と、淡々と言うだけだった。俺のその反応に、医師は驚いたようだが、俺にしてみればどうでもよいことだった。残りの寿命を消費していくだけの人生だ。三人殺しているのだから、これくらいの重みがあっても当然だろうと思うだけだった。

入院中も、拘置所に移されてからも、俺は一切の面会を謝絶した。本当は弁護士にも会いたくなかったのだが、そういう訳にはいかないらしい。ユキコが何度か面会を申し入れてきたが、その度に断ったので、最後は諦めたようだ。

裁判には車いすで出廷した。

傍聴席にユキコの姿を認めたが、目を合わすこともなかった。

淡々と審理は行われ、結審の日が訪れる。

今回の判決は、懲役15年と決まった。

襲撃されたとはいえ、逃げずに明確な殺意を持って反撃したことが、自己防衛の範囲を遥かに超えていると、陪審員に判断されたらしい。
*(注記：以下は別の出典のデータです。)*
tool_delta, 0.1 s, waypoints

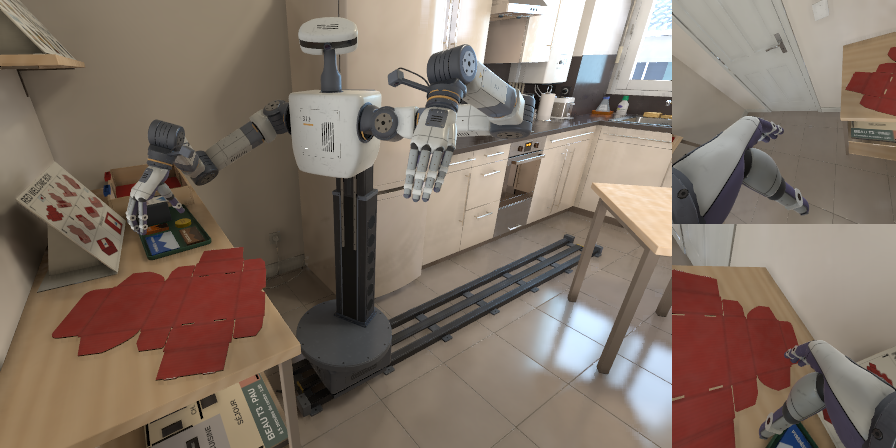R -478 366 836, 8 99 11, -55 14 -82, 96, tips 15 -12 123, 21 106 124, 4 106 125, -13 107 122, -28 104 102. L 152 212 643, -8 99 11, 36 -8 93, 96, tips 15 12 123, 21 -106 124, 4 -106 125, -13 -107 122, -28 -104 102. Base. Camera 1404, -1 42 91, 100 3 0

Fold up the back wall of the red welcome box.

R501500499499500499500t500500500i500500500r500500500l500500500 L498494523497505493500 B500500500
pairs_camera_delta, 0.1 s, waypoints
当然だろう。事実、殺意を持って二人を殴ったのだから。

俺は控訴せずに粛々とその判決を受け入れ、刑に服することになった。

二度目の刑務所生活だったが、一度目と違うのは車椅子に頼らなければならないということだけだった。決められたことを、命じられた通り行う日々が、淡々と過ぎていく。今となっては、アヤミの消え入りそうな手の温もりも思い出せない。

ただ生きているだけだった。

刑務所を出たら、いっそ首でもくくろうかと思う。

刑期を終えて出所する日、刑務官がタクシーを呼んでくれようとしたが、丁重に断った。

外に出ると、20m程向こうに人影が見えた。そいつは俺の姿を認めると、こちらに走り寄って来る。
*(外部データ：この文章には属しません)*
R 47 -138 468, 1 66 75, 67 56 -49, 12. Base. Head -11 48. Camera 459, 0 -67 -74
誰だ?――と、不審に思う俺の前に、地味な服装の女が立っていた。

女はしゃがみ込んで俺の両足に縋りつくと、涙を流しながら言った。

「ジュンさん。お帰りなさい」

ユキコだった。

――こいつ、こんな所で何やってるんだ?

混乱する俺に、ユキコは言いつのる。

「ジュンさん。本当にごめんなさい。私のせいでこんな体になって。それに15年も」

そこまで言って、ユキコは絶句した。

「あんたのせいなんかじゃないよ。俺が勝手にやったことだし。それにあいつらとは、元々因縁があったんだよ」

俺は、何故か言い訳がましくそう言った。

それを聞いたユキコは、袖で涙を拭って立ち上がると、俺の後ろに回って、車椅子を押し始めた。俺は何が起こっているのか分からず、動転したままだ。首を後ろに反らせて、困惑した顔をユキコに向けると、ユキコは涙をぽろぽろ流しながら、まっすぐ前を向いて車椅子を押して行く。そして言った。
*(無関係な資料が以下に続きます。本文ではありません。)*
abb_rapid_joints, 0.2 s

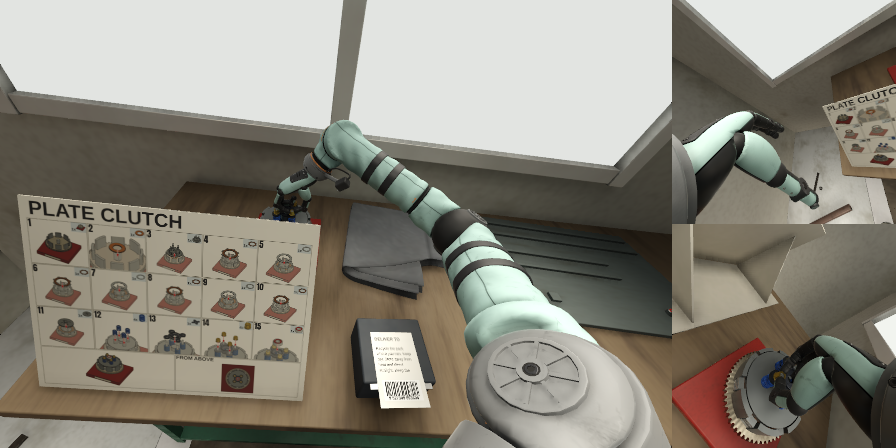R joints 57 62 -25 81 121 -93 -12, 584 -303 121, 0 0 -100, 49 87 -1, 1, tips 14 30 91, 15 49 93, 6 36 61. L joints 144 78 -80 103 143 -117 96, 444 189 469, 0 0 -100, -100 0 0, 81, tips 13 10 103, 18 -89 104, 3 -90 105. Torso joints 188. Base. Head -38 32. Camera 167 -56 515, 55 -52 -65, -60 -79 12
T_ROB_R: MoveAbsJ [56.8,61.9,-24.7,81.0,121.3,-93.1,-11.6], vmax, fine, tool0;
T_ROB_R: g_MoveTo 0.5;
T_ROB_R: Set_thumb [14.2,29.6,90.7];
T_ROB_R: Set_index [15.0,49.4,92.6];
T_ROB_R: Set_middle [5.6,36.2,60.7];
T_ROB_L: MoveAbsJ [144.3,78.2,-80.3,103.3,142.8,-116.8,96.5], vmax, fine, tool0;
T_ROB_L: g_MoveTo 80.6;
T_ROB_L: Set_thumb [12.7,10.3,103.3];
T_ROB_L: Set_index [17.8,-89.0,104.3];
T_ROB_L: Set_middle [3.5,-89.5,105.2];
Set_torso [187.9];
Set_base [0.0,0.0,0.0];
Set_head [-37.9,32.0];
「私、ジュンさんのことを待ってました。ジュンさんが、下半身不随になったと聞いて、一生懸命働いて、一生懸命勉強して、学校にも行って、介護士の資格も取りました」

――どういうことだ?15年俺を待ってたって?こいつ何を言っている?バカか?

その時、俺の気持ちを察したように、ユキコは言った。

「言ったじゃないですか。私バカだって。だから私、これからずっとジュンさんと生きていいきたい。いえ、ずっとジュンさんと生きていきます」

その言葉を聞いて、俺は体中の力が抜けるのを感じた。

知らずに車椅子の中で俯せの姿勢になっている。

「ユキコ」

呟いた俺は、人生で二回目の、血の涙を流した。